みなさん こんにちは。浅井隆です。
東日本大震災から一年が経ち、日本をめぐる状況は刻々と変化しています。
ついに日本の貿易収支は赤字に転落しました。原油価格の高騰に加え、国内の原発停止によって燃料の輸入高が大きく膨らんだこともその要因ですが、円高による輸出産業の価格競争力低下、少子高齢化による消費の低迷など慢性的な問題が大きく影響しています。今後、貿易赤字の慢性化は避けられないと予想されます。
一方、目先では不思議なことに株価は上昇し、円高は一服しています。欧州危機が一服し、アメリカの金融緩和により景気の上昇期待が高まったことなどが原因と考えられます。
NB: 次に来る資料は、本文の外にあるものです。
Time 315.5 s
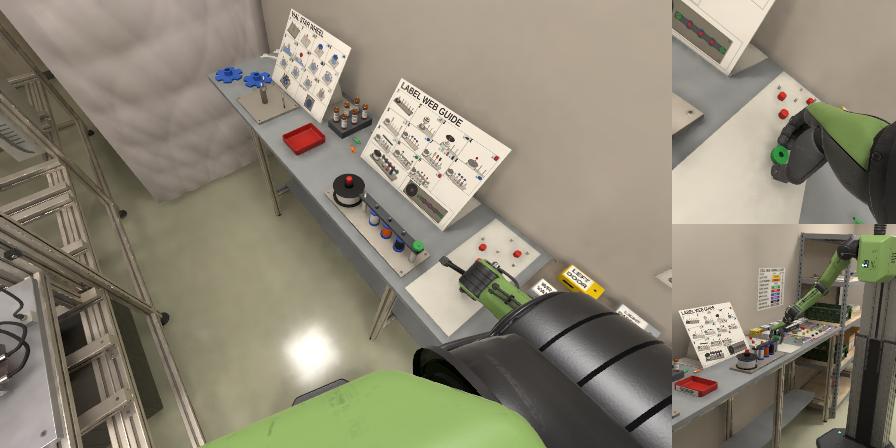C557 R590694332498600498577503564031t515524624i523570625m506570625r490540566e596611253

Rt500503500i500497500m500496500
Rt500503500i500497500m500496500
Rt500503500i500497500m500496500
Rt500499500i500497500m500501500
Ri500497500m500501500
このような時期は根拠のない楽観をするのではなく、むしろこれから起こるとんでもない事態に備え、いかに生き残るかを真剣に考える格好の時期ととらえるべきです。
では、私たちはこの激動の時代を生き抜くためにどのようなことを考えていけばよいのでしょうか。
私は今、「巨大な4つの波」に注目しています。
1つ目は、私が以前から注目している「文明の800年周期」という波です。
800年周期説によれば21世紀は東西文明の交代期に当たります。過去、文明の交代期には必ず激動と大混乱がおきており、今世紀も過去の歴史と同様に激動と大混乱の時代となるでしょう。それを裏付けるように、2000年代に入って同時多発テロ、インド洋大津波、金融危機、そして欧州危機と、立て続けに世界を揺るがす事件が起きています。今や資本主義すら終焉しかねないような事態が到来しているのです。
2つ目は、「覇権の移行」です。
これは、超大国アメリカの凋落と中国の台頭という形で現実のものになりつつあります。そして、覇権の移行期には必ず大混乱が訪れるのです。前回の覇権の移行は20世紀初頭、大英帝国の没落とアメリカの台頭でした。この時には二回の世界大戦と世界恐慌という、とんでもないことが起きています。
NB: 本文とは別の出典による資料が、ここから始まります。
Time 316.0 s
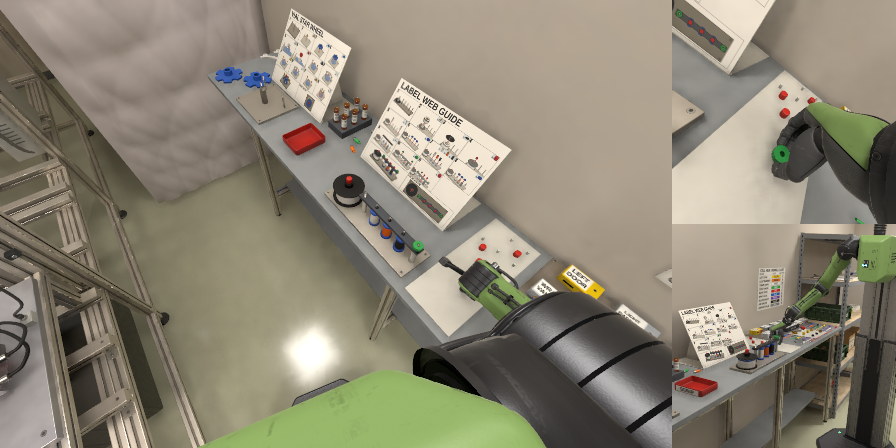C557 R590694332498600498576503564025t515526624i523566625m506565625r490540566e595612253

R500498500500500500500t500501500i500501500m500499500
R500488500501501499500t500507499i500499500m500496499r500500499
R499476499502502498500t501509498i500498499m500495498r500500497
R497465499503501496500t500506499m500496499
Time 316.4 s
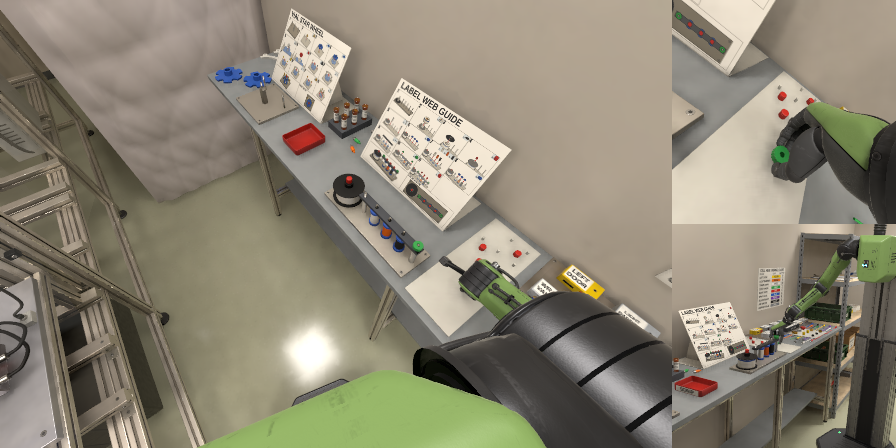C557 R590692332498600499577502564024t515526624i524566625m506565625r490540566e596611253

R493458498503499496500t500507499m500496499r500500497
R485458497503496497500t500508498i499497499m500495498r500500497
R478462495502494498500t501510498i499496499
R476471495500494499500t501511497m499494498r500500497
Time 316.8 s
今回についても、世界恐慌と大規模紛争、最悪の場合は第三次世界大戦という事態も想定されます。既にその火種はイスラエルとイランの問題として顕在化しており、予断を許さない状況です。
3つ目は「人類活動の限界」です。
20世紀以降の人口爆発により、70億人となった現在、食糧問題は極めて深刻です。また、地球温暖化、環境汚染を含め人類の存亡にかかわるようなことが起こる可能性もあります。
さらに4つ目は、「天変地異の到来」です。
現在、日本では1100年ぶりの天変地異がまさに起こりつつあります。869年の貞観大地震のときは、これと時を前後してスマトラ地震、東南海地震、富士山噴火がありました。今回は既にスマトラ地震と東日本大震災が起きており、残る東南海地震と富士山噴火も近い将来に極めて高い可能性で起こるでしょう。
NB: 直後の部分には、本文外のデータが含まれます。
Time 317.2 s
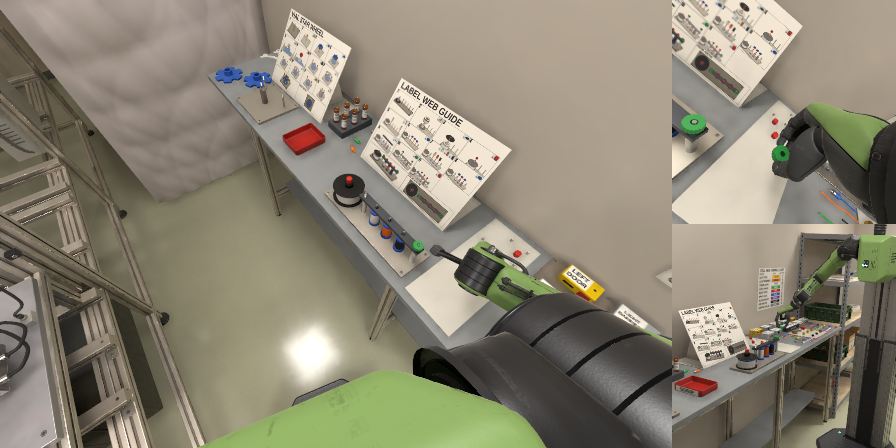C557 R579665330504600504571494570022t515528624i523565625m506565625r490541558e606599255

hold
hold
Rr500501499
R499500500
これら4つの「巨大な波」の他にもまだあります。日本は現在多額の借金を抱えています。このまま行けば数年以内にも「日本国破産」というとんでもない事態になる可能性があります。あるいは「東南海地震」もしくは「富士山噴火」をきっかけにしてさらに借金が膨らみ、さらにひどい事態をもたらすことも考えられます。